If you have access to a real UCS environment, you can back up that physical environment’s config and load it into the UCSPE system. This will let you experiment with real world configurations (including scripting/tools development) without taking your production environment down.
Is Cisco UCS the right solution to everything?
Grumpy cat says “No.” And I just heard my Cisco friends’ hearts drop. But hear me out, folks.
To be completely honest, the sweet spot for UCS is a utility computing design. If you have standard server designs that are fairly homogeneous, this is a very good fit. If your environment is based around some combination of Ethernet, iSCSI, and FCoE, you’re covered. If your snowflake servers are running under a standard virtualization platform, you’re probably covered as well.

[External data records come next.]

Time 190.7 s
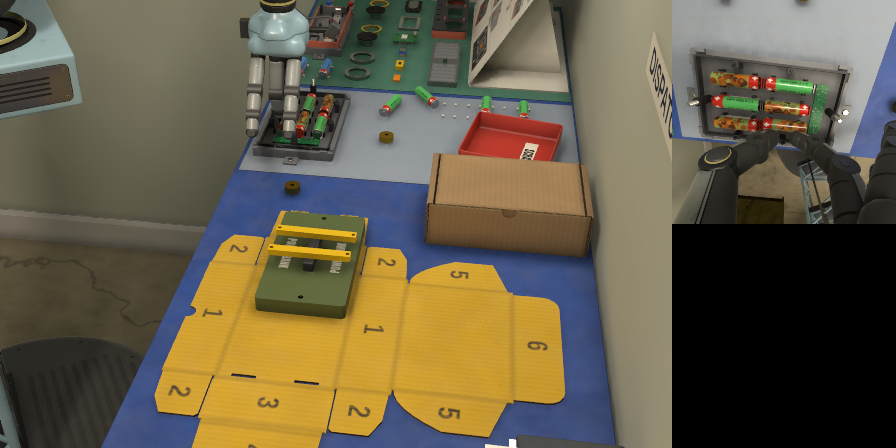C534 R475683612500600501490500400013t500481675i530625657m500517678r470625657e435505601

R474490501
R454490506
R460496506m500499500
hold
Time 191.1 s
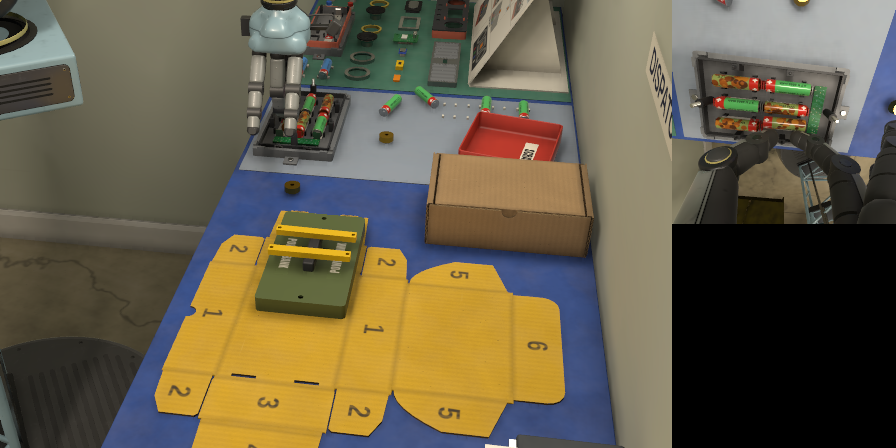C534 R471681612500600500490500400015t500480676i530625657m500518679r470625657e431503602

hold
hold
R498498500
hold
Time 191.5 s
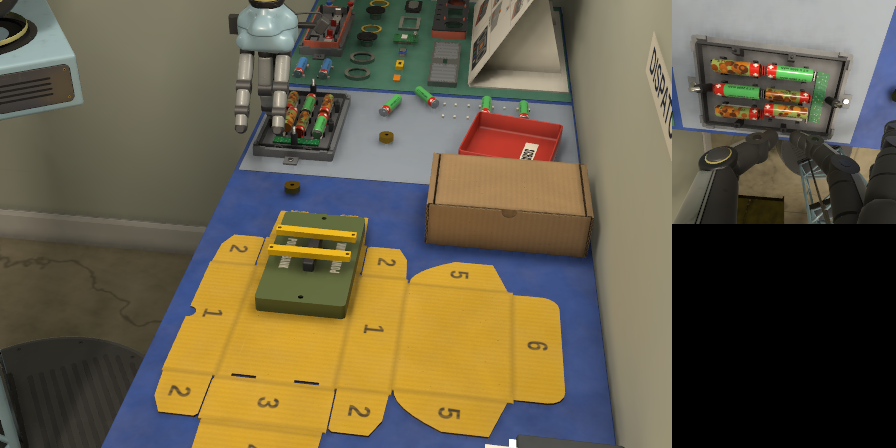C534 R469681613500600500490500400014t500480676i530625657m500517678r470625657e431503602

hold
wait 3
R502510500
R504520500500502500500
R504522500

On the other hand, if you build a 12GB server here, a 27.5GB server there, a 66GB server with FCoTR
and a USB ballerina over there, it’s not a good fit. If you really need to run 32-bit operating systems on bare metal, you’re also going to run up against some challenges. Official driver support is limited to 21st Century 64-bit operating systems.
If you have a requirement for enormous local storage (more than, say, 24-48TB of disk), there are some better choices as well; the largest currently available UCS server holds either 12 3.5″ or 24 2.5″ drives. If you need a wide range of varied network and storage adapters beyond what’s supported under UCS (direct attach fibre channel, OC3/OC12 cards, modems, etc.), you might consider another platform that’s more generic.
Service profiles let you replace a server without reconfiguring your environment, but if every server is different, you’re not going to be able to use service profiles effectively. You can, of course, run UCS C-Series systems in standalone mode, with bare metal OSes or hypervisors, and they’ll work fine (with the 32-bit OS caveat above), and many companies do this in substantial volume, but you will lose some (not all) of the differentiation between Cisco UCS and other platforms.
I’ve worked with Cisco UCS as part of my day job for about two years. I don’t work for Cisco, and I’m not posting this as a representative of my employer or of Cisco. Any errors, omissions, confusion, or mislaid plans of mice and men gone astray are mine alone.